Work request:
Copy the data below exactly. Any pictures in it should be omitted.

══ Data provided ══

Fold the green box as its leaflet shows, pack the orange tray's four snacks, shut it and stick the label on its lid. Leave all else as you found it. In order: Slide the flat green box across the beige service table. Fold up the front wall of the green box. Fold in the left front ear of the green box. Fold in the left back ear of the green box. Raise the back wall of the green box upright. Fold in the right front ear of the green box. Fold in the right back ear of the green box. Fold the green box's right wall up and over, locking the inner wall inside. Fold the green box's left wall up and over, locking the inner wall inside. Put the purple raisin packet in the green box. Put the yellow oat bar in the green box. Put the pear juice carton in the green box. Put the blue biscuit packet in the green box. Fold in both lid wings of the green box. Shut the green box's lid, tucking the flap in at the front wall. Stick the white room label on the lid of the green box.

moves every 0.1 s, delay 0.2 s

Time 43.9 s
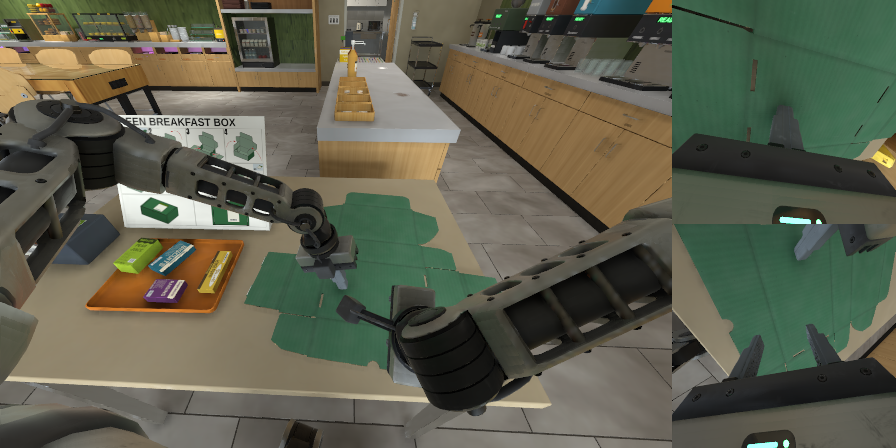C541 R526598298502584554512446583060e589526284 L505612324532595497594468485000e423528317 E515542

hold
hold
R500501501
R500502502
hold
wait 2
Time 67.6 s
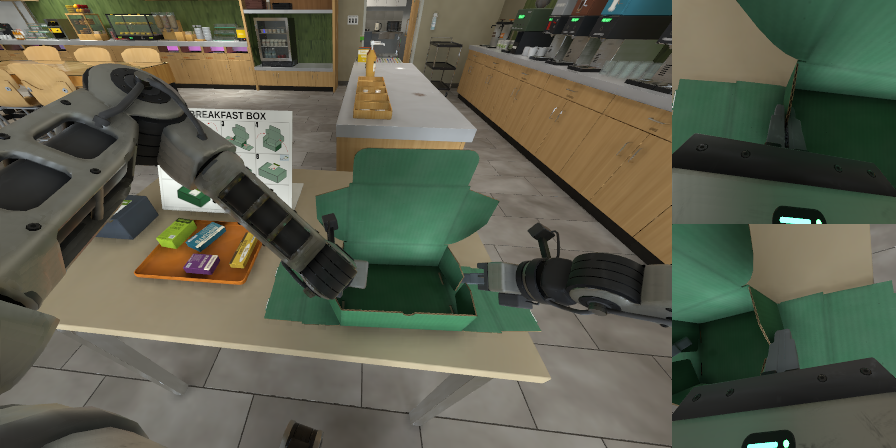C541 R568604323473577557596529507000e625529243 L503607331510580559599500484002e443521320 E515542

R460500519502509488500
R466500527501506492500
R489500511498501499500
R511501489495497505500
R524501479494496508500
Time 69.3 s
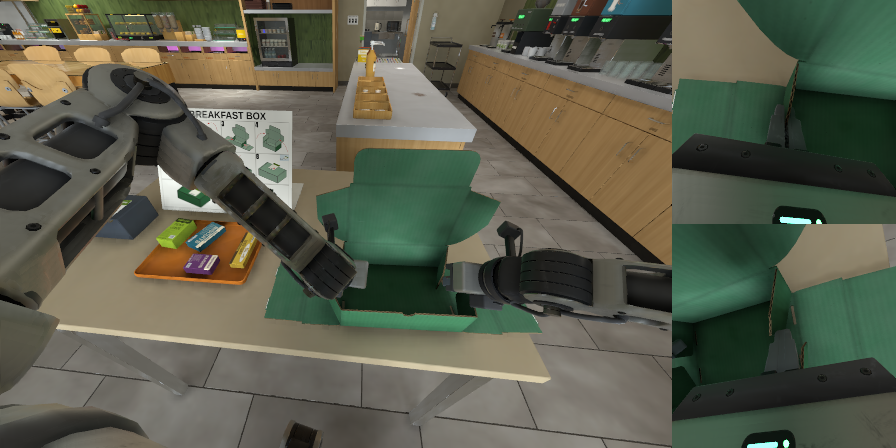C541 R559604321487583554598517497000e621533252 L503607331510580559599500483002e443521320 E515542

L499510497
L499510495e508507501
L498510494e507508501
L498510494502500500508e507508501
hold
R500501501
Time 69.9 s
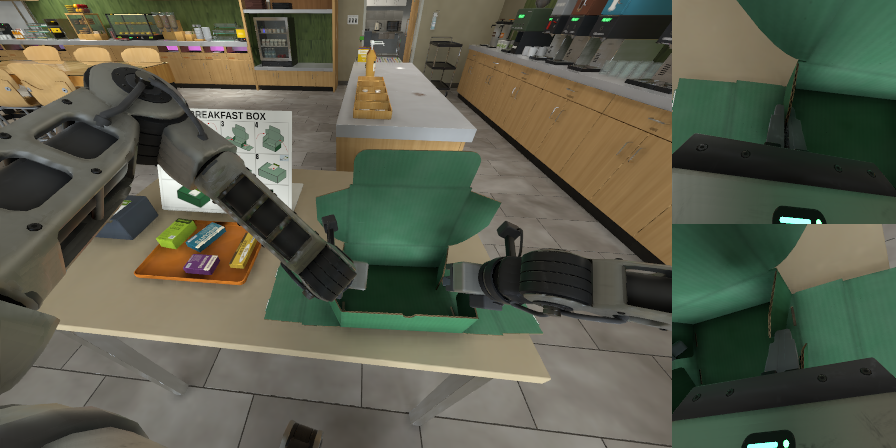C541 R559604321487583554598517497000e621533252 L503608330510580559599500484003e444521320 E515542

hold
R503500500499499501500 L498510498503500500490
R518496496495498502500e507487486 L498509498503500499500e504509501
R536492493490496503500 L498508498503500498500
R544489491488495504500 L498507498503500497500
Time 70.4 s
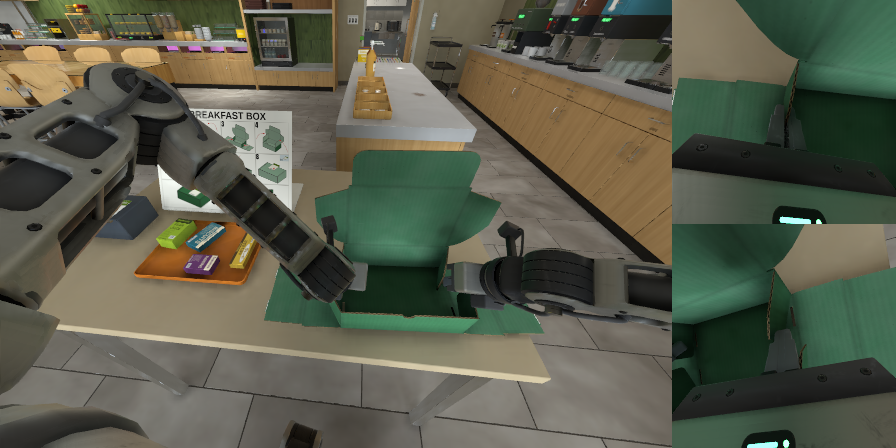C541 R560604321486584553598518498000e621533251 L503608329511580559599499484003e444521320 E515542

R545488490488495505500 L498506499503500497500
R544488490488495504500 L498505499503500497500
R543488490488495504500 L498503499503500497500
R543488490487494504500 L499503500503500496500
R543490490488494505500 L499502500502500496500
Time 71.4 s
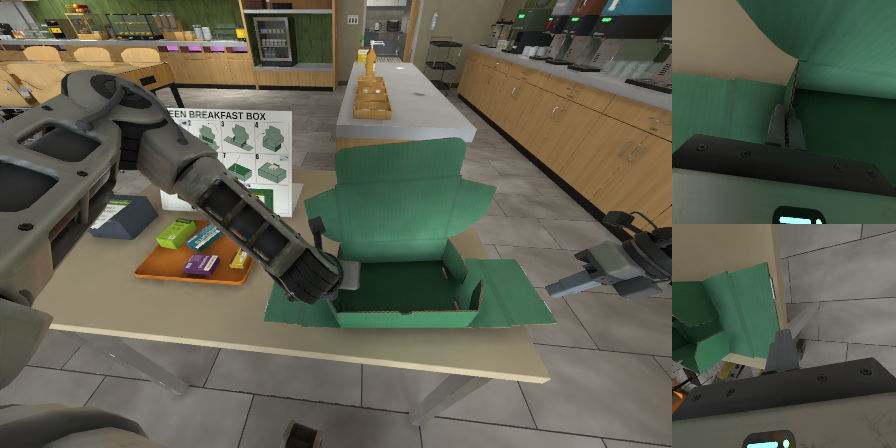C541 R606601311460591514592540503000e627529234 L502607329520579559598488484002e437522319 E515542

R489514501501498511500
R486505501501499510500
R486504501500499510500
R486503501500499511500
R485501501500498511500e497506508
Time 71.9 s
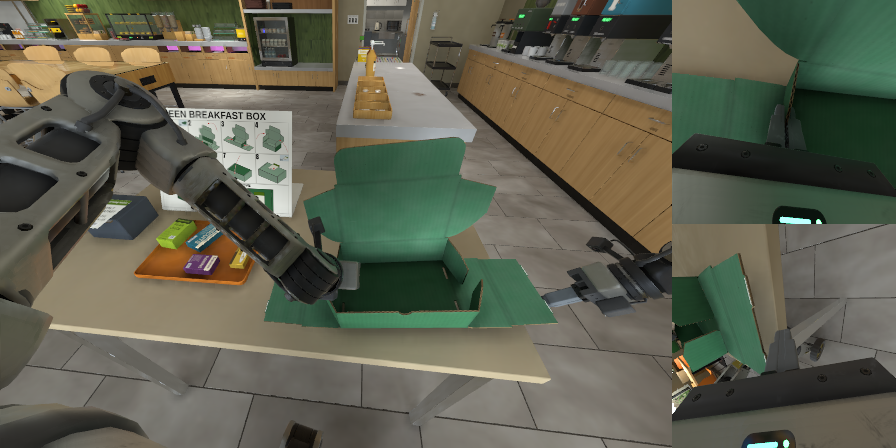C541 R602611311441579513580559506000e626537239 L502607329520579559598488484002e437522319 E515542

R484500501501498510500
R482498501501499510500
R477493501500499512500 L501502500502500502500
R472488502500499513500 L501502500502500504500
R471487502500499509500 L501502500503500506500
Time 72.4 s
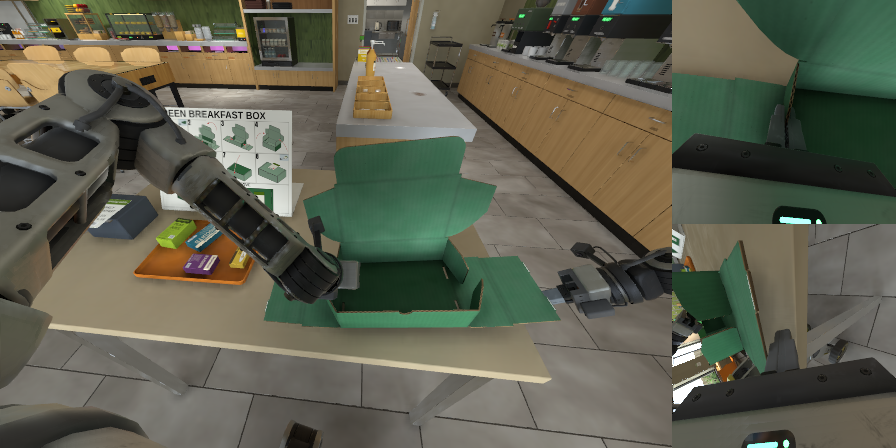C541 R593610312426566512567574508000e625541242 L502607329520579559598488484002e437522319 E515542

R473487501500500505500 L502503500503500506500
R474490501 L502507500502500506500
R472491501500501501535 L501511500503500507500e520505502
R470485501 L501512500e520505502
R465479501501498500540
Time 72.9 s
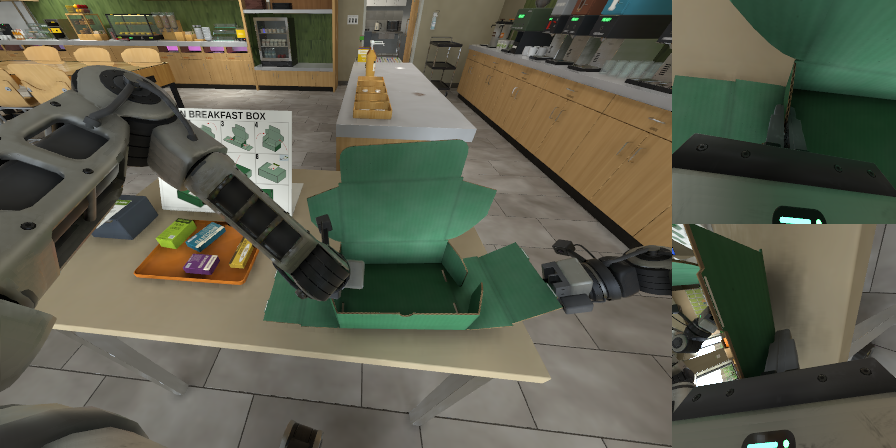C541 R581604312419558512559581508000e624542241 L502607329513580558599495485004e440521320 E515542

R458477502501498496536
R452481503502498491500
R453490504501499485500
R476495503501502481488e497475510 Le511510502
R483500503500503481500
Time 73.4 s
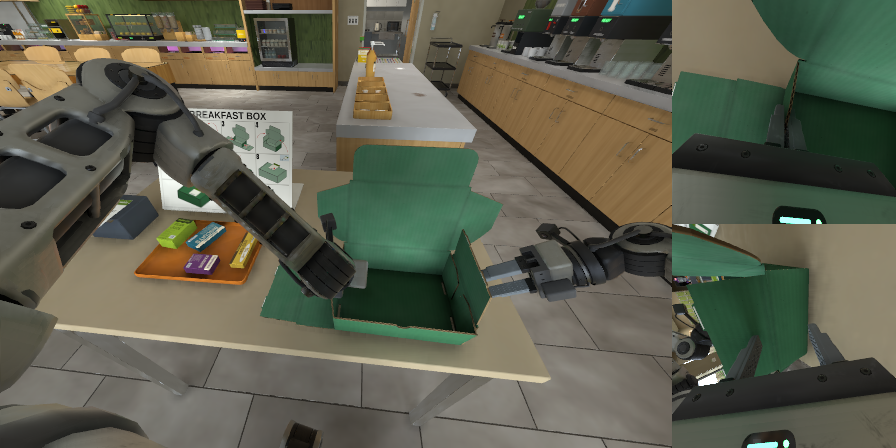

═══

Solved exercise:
Fold the green box as its leaflet shows, pack the orange tray's four snacks, shut it and stick the label on its lid. Leave all else as you found it. In order: Slide the flat green box across the beige service table. Fold up the front wall of the green box. Fold in the left front ear of the green box. Fold in the left back ear of the green box. Raise the back wall of the green box upright. Fold in the right front ear of the green box. Fold in the right back ear of the green box. Fold the green box's right wall up and over, locking the inner wall inside. Fold the green box's left wall up and over, locking the inner wall inside. Put the purple raisin packet in the green box. Put the yellow oat bar in the green box. Put the pear juice carton in the green box. Put the blue biscuit packet in the green box. Fold in both lid wings of the green box. Shut the green box's lid, tucking the flap in at the front wall. Stick the white room label on the lid of the green box.

moves every 0.1 s, delay 0.2 s

Time 43.9 s
C541 R526598298502584554512446583060e589526284 L505612324532595497594468485000e423528317 E515542

hold
hold
R500501501
R500502502
hold
wait 2
Time 67.6 s
C541 R568604323473577557596529507000e625529243 L503607331510580559599500484002e443521320 E515542

R460500519502509488500
R466500527501506492500
R489500511498501499500
R511501489495497505500
R524501479494496508500
Time 69.3 s
C541 R559604321487583554598517497000e621533252 L503607331510580559599500483002e443521320 E515542

L499510497
L499510495e508507501
L498510494e507508501
L498510494502500500508e507508501
hold
R500501501
Time 69.9 s
C541 R559604321487583554598517497000e621533252 L503608330510580559599500484003e444521320 E515542

hold
R503500500499499501500 L498510498503500500490
R518496496495498502500e507487486 L498509498503500499500e504509501
R536492493490496503500 L498508498503500498500
R544489491488495504500 L498507498503500497500
Time 70.4 s
C541 R560604321486584553598518498000e621533251 L503608329511580559599499484003e444521320 E515542

R545488490488495505500 L498506499503500497500
R544488490488495504500 L498505499503500497500
R543488490488495504500 L498503499503500497500
R543488490487494504500 L499503500503500496500
R543490490488494505500 L499502500502500496500
Time 71.4 s
C541 R606601311460591514592540503000e627529234 L502607329520579559598488484002e437522319 E515542

R489514501501498511500
R486505501501499510500
R486504501500499510500
R486503501500499511500
R485501501500498511500e497506508
Time 71.9 s
C541 R602611311441579513580559506000e626537239 L502607329520579559598488484002e437522319 E515542

R484500501501498510500
R482498501501499510500
R477493501500499512500 L501502500502500502500
R472488502500499513500 L501502500502500504500
R471487502500499509500 L501502500503500506500
Time 72.4 s
C541 R593610312426566512567574508000e625541242 L502607329520579559598488484002e437522319 E515542

R473487501500500505500 L502503500503500506500
R474490501 L502507500502500506500
R472491501500501501535 L501511500503500507500e520505502
R470485501 L501512500e520505502
R465479501501498500540
Time 72.9 s
C541 R581604312419558512559581508000e624542241 L502607329513580558599495485004e440521320 E515542

R458477502501498496536
R452481503502498491500
R453490504501499485500
R476495503501502481488e497475510 Le511510502
R483500503500503481500
Time 73.4 s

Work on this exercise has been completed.